Inorganic polyphosphates (polyPs) are linear polymers composed of repeated phosphate (PO₄³⁻) units linked together by multiple high-energy phosphoanhydride bonds. In addition to being a source of energy, polyPs have cytoprotective and antiviral activities. Here, we investigated the antiviral activities of long-chain polyPs against severe acute respiratory syndrome coronavirus 2 (SARS-CoV-2) infection. In molecular docking analyses, polyPs interacted with several conserved amino acid residues in angiotensin-converting enzyme 2 (ACE2), the host receptor that facilitates virus entry, and in viral RNA-dependent RNA polymerase (RdRp). ELISA and limited proteolysis assays using nano– LC-MS/MS mapped polyP120 binding to ACE2, and site-directed mutagenesis confirmed interactions between ACE2 and SARS-CoV-2 RdRp and identified the specific amino acid residues involved. PolyP120 enhanced the proteasomal degradation of both ACE2 and RdRp, thus impairing replication of the British B.1.1.7 SARS-CoV-2 variant. We thus tested polyPs for functional interactions with the virus in SARS-CoV-2–infected Vero E6 and Caco2 cells and in primary human nasal epithelial cells. Delivery of a nebulized form of polyP120 reduced the amounts of viral positive-sense genomic and subgenomic RNAs, of RNA transcripts encoding proinflammatory cytokines, and of viral structural proteins, thereby presenting SARS-CoV-2 infection in cells in vitro.
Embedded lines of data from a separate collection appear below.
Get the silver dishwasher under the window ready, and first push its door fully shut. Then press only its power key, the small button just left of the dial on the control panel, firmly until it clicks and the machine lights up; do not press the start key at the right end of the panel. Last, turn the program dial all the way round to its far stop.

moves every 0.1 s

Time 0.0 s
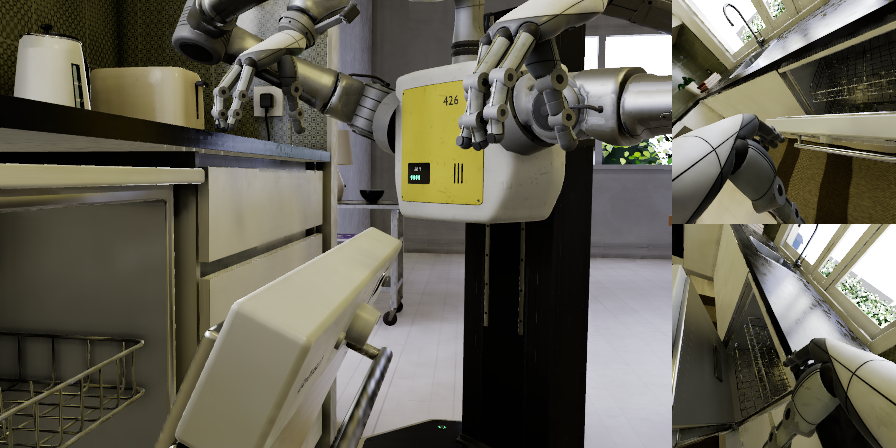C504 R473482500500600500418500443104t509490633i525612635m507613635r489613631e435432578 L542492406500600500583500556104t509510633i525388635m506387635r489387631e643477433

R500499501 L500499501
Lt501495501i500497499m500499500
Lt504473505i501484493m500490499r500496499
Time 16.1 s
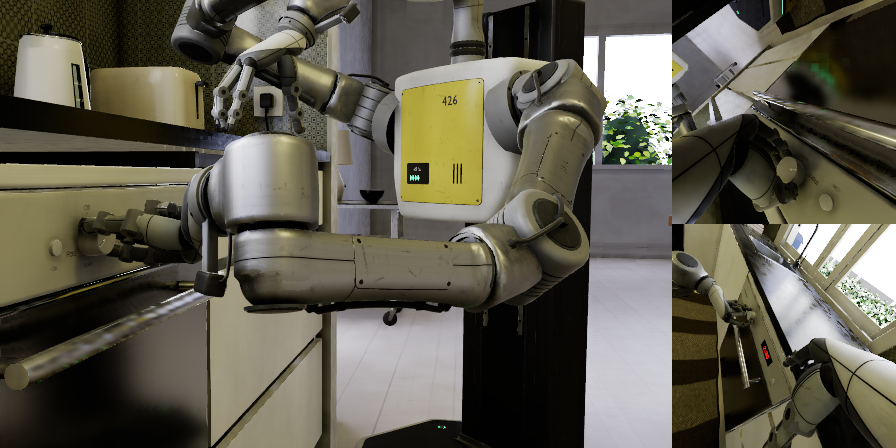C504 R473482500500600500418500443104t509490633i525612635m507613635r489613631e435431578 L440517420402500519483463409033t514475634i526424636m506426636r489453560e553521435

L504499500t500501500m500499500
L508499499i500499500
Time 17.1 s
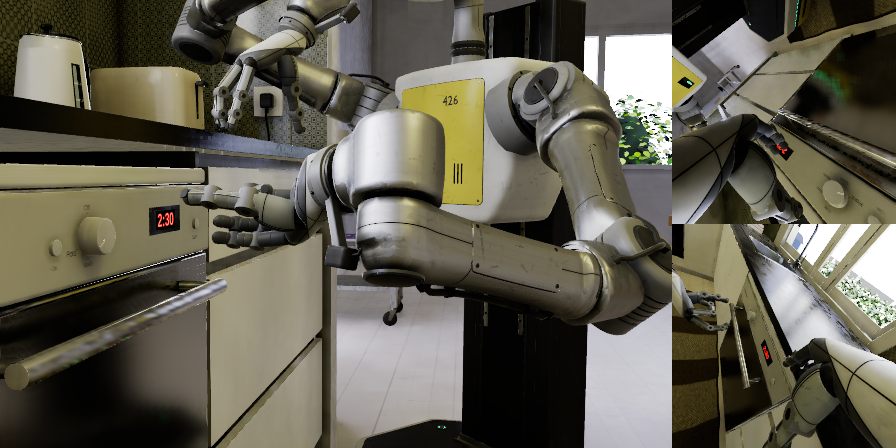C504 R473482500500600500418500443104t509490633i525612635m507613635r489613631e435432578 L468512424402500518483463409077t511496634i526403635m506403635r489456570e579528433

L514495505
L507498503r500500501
无机多磷酸盐 (polyPs) 是由重复磷酸盐 (PO ₄ ³⁻ ) 组成的线性聚合物) 通过多个高能磷酸酐键连接在一起的单元。除了作为能量来源之外，polyPs 还具有细胞保护和抗病毒活性。在这里，我们研究了长链息肉对严重急性呼吸综合征冠状病毒 2 (SARS-CoV-2) 感染的抗病毒活性。在分子对接分析中，polyPs 与血管紧张素转换酶 2 (ACE2)（促进病毒进入的宿主受体）和病毒 RNA 依赖性 RNA 聚合酶 (RdRp) 中的几个保守氨基酸残基相互作用。ELISA 和使用 nano-LC-MS/MS 进行的有限蛋白水解测定绘制了 polyP120 与 ACE2 的结合，以及定点诱变证实了 ACE2 和 SARS-CoV-2 RdRp 之间的相互作用，并确定了所涉及的特定氨基酸残基。PolyP120 增强了 ACE2 和 RdRp 的蛋白酶体降解，从而削弱了英国 B.1.1.7 SARS-CoV-2 变体的复制。因此，我们在感染了 SARS-CoV-2 的 Vero E6 和 Caco2 细胞以及原代人鼻上皮细胞中测试了 polyP 与病毒的功能相互作用。雾化形式的 polyP120 的递送减少了病毒正义基因组和亚基因组 RNA、编码促炎细胞因子的 RNA 转录物和病毒结构蛋白的数量，从而在体外细胞中呈现 SARS-CoV-2 感染。